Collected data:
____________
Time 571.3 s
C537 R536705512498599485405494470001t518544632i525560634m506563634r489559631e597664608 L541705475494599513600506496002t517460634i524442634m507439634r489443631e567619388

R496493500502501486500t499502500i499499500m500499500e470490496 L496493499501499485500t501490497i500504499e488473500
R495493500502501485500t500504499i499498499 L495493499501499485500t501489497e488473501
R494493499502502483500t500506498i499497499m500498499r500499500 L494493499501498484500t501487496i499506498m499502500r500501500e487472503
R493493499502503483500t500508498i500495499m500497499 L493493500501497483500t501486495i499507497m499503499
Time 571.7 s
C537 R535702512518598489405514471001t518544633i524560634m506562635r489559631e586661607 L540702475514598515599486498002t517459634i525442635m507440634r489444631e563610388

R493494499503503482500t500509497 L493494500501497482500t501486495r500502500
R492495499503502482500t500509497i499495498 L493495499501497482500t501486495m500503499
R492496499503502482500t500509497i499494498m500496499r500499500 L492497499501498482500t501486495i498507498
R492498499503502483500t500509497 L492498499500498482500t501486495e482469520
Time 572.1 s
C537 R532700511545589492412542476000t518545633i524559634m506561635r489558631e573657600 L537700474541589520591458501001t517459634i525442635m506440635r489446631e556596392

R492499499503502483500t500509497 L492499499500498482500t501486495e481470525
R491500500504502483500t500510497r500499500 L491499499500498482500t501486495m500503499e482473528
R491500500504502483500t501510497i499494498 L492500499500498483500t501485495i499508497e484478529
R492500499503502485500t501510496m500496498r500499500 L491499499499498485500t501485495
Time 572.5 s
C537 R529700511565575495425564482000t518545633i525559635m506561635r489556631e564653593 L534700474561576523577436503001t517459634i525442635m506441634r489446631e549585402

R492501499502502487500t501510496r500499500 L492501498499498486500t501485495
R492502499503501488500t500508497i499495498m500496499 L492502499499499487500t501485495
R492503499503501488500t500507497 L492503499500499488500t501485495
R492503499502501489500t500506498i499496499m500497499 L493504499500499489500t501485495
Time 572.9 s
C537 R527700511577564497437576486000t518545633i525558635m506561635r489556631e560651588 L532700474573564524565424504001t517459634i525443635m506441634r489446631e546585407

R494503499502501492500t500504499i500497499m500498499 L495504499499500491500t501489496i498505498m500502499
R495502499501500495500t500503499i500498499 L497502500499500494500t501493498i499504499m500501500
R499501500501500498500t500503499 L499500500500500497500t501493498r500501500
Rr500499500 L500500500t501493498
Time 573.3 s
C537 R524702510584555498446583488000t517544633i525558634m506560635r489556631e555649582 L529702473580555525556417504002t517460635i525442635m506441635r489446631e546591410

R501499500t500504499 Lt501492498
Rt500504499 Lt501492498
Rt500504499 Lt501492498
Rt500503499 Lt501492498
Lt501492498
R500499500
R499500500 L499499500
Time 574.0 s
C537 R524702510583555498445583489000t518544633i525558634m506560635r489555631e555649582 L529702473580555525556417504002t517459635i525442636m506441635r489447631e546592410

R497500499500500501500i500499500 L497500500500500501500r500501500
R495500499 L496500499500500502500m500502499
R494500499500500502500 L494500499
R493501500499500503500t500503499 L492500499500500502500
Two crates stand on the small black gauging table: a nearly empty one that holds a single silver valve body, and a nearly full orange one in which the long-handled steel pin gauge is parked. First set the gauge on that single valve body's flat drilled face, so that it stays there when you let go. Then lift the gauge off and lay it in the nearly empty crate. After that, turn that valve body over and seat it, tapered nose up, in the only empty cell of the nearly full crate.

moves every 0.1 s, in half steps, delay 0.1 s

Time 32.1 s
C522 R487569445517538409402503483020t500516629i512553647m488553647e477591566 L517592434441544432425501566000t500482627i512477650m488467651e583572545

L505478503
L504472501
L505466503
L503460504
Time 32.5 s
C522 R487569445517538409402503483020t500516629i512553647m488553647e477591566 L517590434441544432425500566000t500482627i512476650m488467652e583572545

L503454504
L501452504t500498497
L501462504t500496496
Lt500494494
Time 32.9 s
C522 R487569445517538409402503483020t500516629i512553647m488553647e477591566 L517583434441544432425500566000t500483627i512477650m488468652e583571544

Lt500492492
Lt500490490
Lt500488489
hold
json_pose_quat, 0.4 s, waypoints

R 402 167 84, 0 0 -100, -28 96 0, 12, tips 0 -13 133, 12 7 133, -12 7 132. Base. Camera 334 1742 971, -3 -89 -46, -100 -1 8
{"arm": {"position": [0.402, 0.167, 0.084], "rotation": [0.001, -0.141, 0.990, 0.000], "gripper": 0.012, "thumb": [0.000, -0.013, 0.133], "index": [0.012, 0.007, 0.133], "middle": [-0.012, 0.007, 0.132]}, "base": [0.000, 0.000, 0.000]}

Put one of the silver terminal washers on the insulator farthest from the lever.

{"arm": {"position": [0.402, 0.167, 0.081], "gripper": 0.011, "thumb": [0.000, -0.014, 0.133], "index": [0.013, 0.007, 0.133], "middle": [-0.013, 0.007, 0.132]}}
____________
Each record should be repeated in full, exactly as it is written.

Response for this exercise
Time 571.3 s
C537 R536705512498599485405494470001t518544632i525560634m506563634r489559631e597664608 L541705475494599513600506496002t517460634i524442634m507439634r489443631e567619388

R496493500502501486500t499502500i499499500m500499500e470490496 L496493499501499485500t501490497i500504499e488473500
R495493500502501485500t500504499i499498499 L495493499501499485500t501489497e488473501
R494493499502502483500t500506498i499497499m500498499r500499500 L494493499501498484500t501487496i499506498m499502500r500501500e487472503
R493493499502503483500t500508498i500495499m500497499 L493493500501497483500t501486495i499507497m499503499
Time 571.7 s
C537 R535702512518598489405514471001t518544633i524560634m506562635r489559631e586661607 L540702475514598515599486498002t517459634i525442635m507440634r489444631e563610388

R493494499503503482500t500509497 L493494500501497482500t501486495r500502500
R492495499503502482500t500509497i499495498 L493495499501497482500t501486495m500503499
R492496499503502482500t500509497i499494498m500496499r500499500 L492497499501498482500t501486495i498507498
R492498499503502483500t500509497 L492498499500498482500t501486495e482469520
Time 572.1 s
C537 R532700511545589492412542476000t518545633i524559634m506561635r489558631e573657600 L537700474541589520591458501001t517459634i525442635m506440635r489446631e556596392

R492499499503502483500t500509497 L492499499500498482500t501486495e481470525
R491500500504502483500t500510497r500499500 L491499499500498482500t501486495m500503499e482473528
R491500500504502483500t501510497i499494498 L492500499500498483500t501485495i499508497e484478529
R492500499503502485500t501510496m500496498r500499500 L491499499499498485500t501485495
Time 572.5 s
C537 R529700511565575495425564482000t518545633i525559635m506561635r489556631e564653593 L534700474561576523577436503001t517459634i525442635m506441634r489446631e549585402

R492501499502502487500t501510496r500499500 L492501498499498486500t501485495
R492502499503501488500t500508497i499495498m500496499 L492502499499499487500t501485495
R492503499503501488500t500507497 L492503499500499488500t501485495
R492503499502501489500t500506498i499496499m500497499 L493504499500499489500t501485495
Time 572.9 s
C537 R527700511577564497437576486000t518545633i525558635m506561635r489556631e560651588 L532700474573564524565424504001t517459634i525443635m506441634r489446631e546585407

R494503499502501492500t500504499i500497499m500498499 L495504499499500491500t501489496i498505498m500502499
R495502499501500495500t500503499i500498499 L497502500499500494500t501493498i499504499m500501500
R499501500501500498500t500503499 L499500500500500497500t501493498r500501500
Rr500499500 L500500500t501493498
Time 573.3 s
C537 R524702510584555498446583488000t517544633i525558634m506560635r489556631e555649582 L529702473580555525556417504002t517460635i525442635m506441635r489446631e546591410

R501499500t500504499 Lt501492498
Rt500504499 Lt501492498
Rt500504499 Lt501492498
Rt500503499 Lt501492498
Lt501492498
R500499500
R499500500 L499499500
Time 574.0 s
C537 R524702510583555498445583489000t518544633i525558634m506560635r489555631e555649582 L529702473580555525556417504002t517459635i525442636m506441635r489447631e546592410

R497500499500500501500i500499500 L497500500500500501500r500501500
R495500499 L496500499500500502500m500502499
R494500499500500502500 L494500499
R493501500499500503500t500503499 L492500499500500502500
Two crates stand on the small black gauging table: a nearly empty one that holds a single silver valve body, and a nearly full orange one in which the long-handled steel pin gauge is parked. First set the gauge on that single valve body's flat drilled face, so that it stays there when you let go. Then lift the gauge off and lay it in the nearly empty crate. After that, turn that valve body over and seat it, tapered nose up, in the only empty cell of the nearly full crate.

moves every 0.1 s, in half steps, delay 0.1 s

Time 32.1 s
C522 R487569445517538409402503483020t500516629i512553647m488553647e477591566 L517592434441544432425501566000t500482627i512477650m488467651e583572545

L505478503
L504472501
L505466503
L503460504
Time 32.5 s
C522 R487569445517538409402503483020t500516629i512553647m488553647e477591566 L517590434441544432425500566000t500482627i512476650m488467652e583572545

L503454504
L501452504t500498497
L501462504t500496496
Lt500494494
Time 32.9 s
C522 R487569445517538409402503483020t500516629i512553647m488553647e477591566 L517583434441544432425500566000t500483627i512477650m488468652e583571544

Lt500492492
Lt500490490
Lt500488489
hold
json_pose_quat, 0.4 s, waypoints

R 402 167 84, 0 0 -100, -28 96 0, 12, tips 0 -13 133, 12 7 133, -12 7 132. Base. Camera 334 1742 971, -3 -89 -46, -100 -1 8
{"arm": {"position": [0.402, 0.167, 0.084], "rotation": [0.001, -0.141, 0.990, 0.000], "gripper": 0.012, "thumb": [0.000, -0.013, 0.133], "index": [0.012, 0.007, 0.133], "middle": [-0.012, 0.007, 0.132]}, "base": [0.000, 0.000, 0.000]}

Put one of the silver terminal washers on the insulator farthest from the lever.

{"arm": {"position": [0.402, 0.167, 0.081], "gripper": 0.011, "thumb": [0.000, -0.014, 0.133], "index": [0.013, 0.007, 0.133], "middle": [-0.013, 0.007, 0.132]}}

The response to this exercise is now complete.